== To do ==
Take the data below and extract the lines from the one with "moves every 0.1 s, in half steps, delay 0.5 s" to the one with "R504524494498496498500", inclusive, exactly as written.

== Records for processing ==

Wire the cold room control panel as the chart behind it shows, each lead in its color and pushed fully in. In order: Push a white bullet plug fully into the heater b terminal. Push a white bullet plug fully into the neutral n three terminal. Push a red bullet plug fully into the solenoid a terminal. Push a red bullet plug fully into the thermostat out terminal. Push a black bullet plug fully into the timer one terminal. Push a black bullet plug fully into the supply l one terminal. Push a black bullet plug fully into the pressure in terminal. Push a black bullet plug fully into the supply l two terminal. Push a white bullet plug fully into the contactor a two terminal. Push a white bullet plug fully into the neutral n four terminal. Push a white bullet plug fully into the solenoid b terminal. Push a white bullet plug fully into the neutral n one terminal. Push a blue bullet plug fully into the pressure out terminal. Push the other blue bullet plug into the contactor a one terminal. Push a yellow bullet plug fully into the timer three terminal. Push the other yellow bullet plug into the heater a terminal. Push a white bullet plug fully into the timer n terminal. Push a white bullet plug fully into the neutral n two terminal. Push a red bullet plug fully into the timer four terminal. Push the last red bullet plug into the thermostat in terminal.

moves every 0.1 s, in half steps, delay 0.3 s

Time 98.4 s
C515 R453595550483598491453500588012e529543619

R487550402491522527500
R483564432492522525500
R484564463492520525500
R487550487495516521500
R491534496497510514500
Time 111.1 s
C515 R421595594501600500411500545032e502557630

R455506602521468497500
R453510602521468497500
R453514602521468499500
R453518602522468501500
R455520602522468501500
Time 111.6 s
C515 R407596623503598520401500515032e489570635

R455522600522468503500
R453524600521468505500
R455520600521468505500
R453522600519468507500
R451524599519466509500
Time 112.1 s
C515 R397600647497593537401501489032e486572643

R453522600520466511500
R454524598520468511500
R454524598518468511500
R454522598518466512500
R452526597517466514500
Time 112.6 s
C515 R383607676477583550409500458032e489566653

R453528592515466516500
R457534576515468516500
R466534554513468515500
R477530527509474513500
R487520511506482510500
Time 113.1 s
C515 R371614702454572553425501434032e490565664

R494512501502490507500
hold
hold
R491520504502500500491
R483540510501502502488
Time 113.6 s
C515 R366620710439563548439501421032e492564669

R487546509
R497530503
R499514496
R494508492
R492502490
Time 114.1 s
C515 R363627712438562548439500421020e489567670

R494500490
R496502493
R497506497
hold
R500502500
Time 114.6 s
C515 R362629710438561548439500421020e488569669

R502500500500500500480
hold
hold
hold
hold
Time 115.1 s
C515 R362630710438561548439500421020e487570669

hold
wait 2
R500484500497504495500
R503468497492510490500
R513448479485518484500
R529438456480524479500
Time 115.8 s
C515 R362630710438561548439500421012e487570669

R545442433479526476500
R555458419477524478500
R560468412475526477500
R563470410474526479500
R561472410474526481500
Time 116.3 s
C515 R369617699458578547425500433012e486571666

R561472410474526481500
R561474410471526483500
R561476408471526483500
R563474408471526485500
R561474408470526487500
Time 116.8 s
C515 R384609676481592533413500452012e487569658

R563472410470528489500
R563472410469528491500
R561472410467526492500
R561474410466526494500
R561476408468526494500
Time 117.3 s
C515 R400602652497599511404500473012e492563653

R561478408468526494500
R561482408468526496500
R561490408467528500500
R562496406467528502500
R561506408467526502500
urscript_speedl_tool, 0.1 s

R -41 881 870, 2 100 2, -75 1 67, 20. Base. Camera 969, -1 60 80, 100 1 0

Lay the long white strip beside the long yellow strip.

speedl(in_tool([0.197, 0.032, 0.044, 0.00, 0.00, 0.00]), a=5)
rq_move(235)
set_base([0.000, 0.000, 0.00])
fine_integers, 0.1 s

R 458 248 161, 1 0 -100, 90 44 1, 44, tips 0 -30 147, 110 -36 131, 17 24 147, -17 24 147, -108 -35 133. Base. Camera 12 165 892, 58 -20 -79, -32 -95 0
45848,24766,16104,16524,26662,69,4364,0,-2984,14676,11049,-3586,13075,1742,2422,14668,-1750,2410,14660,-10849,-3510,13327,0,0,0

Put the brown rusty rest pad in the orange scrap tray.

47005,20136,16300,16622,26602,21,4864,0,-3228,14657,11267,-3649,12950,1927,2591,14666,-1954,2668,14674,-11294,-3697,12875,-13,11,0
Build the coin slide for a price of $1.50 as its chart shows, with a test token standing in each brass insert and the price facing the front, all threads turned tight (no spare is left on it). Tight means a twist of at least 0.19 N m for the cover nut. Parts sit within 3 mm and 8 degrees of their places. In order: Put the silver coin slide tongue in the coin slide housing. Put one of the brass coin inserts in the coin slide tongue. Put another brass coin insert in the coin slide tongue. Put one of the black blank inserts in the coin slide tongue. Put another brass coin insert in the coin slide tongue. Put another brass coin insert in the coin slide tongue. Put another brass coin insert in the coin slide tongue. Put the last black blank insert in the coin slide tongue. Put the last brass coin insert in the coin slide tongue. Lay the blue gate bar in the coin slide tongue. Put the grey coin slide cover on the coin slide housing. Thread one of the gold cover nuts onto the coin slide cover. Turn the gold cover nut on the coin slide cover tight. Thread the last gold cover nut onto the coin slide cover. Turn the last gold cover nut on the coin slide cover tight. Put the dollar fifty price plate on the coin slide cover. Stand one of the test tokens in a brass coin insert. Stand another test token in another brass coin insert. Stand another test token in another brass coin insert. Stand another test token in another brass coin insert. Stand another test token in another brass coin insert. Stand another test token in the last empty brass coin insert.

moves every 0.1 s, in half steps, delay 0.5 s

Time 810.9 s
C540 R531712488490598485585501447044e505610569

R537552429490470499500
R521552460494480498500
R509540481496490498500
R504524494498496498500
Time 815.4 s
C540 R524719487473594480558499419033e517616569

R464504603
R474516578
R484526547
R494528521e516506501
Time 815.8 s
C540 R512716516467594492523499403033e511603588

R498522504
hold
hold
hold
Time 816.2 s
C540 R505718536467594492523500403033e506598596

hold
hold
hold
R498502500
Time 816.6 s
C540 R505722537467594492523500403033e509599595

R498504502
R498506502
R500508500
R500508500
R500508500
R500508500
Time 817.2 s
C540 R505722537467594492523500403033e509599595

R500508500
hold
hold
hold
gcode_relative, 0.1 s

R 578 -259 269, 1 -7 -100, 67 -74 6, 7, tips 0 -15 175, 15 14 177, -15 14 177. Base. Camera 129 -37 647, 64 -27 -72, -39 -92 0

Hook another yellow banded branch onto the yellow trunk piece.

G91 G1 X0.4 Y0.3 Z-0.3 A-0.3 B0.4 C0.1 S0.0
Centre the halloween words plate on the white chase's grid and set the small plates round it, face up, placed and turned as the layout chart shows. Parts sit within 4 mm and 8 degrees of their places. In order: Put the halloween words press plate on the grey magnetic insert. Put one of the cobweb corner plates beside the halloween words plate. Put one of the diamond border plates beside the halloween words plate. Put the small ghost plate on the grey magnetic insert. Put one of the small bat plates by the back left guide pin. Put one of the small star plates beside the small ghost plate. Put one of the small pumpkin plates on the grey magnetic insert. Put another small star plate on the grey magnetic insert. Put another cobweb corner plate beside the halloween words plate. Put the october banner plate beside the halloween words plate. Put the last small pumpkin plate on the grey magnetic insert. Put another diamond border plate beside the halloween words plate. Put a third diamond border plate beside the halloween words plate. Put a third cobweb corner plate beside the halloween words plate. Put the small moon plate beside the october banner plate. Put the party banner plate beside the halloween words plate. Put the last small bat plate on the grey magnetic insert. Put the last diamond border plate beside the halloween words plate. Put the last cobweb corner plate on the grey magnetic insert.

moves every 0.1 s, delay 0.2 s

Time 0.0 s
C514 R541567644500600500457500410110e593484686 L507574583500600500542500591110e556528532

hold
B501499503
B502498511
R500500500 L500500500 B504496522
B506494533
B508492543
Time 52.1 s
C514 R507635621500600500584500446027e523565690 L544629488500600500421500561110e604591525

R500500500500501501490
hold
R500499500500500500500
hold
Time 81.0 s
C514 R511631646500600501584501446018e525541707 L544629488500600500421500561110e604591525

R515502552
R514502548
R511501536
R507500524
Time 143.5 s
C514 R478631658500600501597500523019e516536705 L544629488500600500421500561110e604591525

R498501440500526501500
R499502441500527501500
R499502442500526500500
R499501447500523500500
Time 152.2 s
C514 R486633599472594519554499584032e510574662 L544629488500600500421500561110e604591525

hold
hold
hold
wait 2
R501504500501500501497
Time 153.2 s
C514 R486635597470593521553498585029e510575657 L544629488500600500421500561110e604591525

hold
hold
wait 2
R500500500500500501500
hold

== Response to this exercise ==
moves every 0.1 s, in half steps, delay 0.5 s

Time 810.9 s
C540 R531712488490598485585501447044e505610569

R537552429490470499500
R521552460494480498500
R509540481496490498500
R504524494498496498500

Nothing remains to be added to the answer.